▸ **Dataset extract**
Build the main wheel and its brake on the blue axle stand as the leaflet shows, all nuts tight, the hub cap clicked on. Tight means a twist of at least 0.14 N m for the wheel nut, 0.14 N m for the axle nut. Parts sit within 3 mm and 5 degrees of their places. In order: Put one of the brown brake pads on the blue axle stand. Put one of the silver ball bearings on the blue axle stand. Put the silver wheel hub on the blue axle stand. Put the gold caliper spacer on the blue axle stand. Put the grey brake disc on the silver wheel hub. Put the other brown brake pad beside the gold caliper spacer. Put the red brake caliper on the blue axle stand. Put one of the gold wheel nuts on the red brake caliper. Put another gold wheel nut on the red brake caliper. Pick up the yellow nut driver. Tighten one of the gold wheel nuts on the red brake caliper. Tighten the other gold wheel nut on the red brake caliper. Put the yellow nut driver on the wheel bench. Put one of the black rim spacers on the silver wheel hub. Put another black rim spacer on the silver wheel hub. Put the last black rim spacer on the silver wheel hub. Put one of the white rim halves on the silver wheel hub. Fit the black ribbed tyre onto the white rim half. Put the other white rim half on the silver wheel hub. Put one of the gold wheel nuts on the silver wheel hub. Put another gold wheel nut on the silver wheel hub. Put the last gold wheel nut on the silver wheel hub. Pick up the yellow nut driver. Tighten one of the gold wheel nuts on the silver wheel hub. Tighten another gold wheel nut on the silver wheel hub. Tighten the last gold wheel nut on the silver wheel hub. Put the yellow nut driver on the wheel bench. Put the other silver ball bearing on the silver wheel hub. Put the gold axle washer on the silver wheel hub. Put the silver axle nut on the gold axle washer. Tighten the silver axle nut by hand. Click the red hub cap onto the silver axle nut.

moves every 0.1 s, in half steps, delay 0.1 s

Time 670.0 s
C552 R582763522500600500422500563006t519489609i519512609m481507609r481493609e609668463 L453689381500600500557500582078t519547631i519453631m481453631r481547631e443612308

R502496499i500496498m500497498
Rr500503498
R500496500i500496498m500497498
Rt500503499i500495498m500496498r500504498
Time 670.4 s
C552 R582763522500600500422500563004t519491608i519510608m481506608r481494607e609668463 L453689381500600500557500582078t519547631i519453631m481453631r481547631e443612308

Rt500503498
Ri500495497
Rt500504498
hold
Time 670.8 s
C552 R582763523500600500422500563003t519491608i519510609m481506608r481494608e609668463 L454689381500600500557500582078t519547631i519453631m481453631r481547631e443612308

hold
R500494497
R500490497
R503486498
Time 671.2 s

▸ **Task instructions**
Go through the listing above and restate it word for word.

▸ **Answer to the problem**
Build the main wheel and its brake on the blue axle stand as the leaflet shows, all nuts tight, the hub cap clicked on. Tight means a twist of at least 0.14 N m for the wheel nut, 0.14 N m for the axle nut. Parts sit within 3 mm and 5 degrees of their places. In order: Put one of the brown brake pads on the blue axle stand. Put one of the silver ball bearings on the blue axle stand. Put the silver wheel hub on the blue axle stand. Put the gold caliper spacer on the blue axle stand. Put the grey brake disc on the silver wheel hub. Put the other brown brake pad beside the gold caliper spacer. Put the red brake caliper on the blue axle stand. Put one of the gold wheel nuts on the red brake caliper. Put another gold wheel nut on the red brake caliper. Pick up the yellow nut driver. Tighten one of the gold wheel nuts on the red brake caliper. Tighten the other gold wheel nut on the red brake caliper. Put the yellow nut driver on the wheel bench. Put one of the black rim spacers on the silver wheel hub. Put another black rim spacer on the silver wheel hub. Put the last black rim spacer on the silver wheel hub. Put one of the white rim halves on the silver wheel hub. Fit the black ribbed tyre onto the white rim half. Put the other white rim half on the silver wheel hub. Put one of the gold wheel nuts on the silver wheel hub. Put another gold wheel nut on the silver wheel hub. Put the last gold wheel nut on the silver wheel hub. Pick up the yellow nut driver. Tighten one of the gold wheel nuts on the silver wheel hub. Tighten another gold wheel nut on the silver wheel hub. Tighten the last gold wheel nut on the silver wheel hub. Put the yellow nut driver on the wheel bench. Put the other silver ball bearing on the silver wheel hub. Put the gold axle washer on the silver wheel hub. Put the silver axle nut on the gold axle washer. Tighten the silver axle nut by hand. Click the red hub cap onto the silver axle nut.

moves every 0.1 s, in half steps, delay 0.1 s

Time 670.0 s
C552 R582763522500600500422500563006t519489609i519512609m481507609r481493609e609668463 L453689381500600500557500582078t519547631i519453631m481453631r481547631e443612308

R502496499i500496498m500497498
Rr500503498
R500496500i500496498m500497498
Rt500503499i500495498m500496498r500504498
Time 670.4 s
C552 R582763522500600500422500563004t519491608i519510608m481506608r481494607e609668463 L453689381500600500557500582078t519547631i519453631m481453631r481547631e443612308

Rt500503498
Ri500495497
Rt500504498
hold
Time 670.8 s
C552 R582763523500600500422500563003t519491608i519510609m481506608r481494608e609668463 L454689381500600500557500582078t519547631i519453631m481453631r481547631e443612308

hold
R500494497
R500490497
R503486498
Time 671.2 s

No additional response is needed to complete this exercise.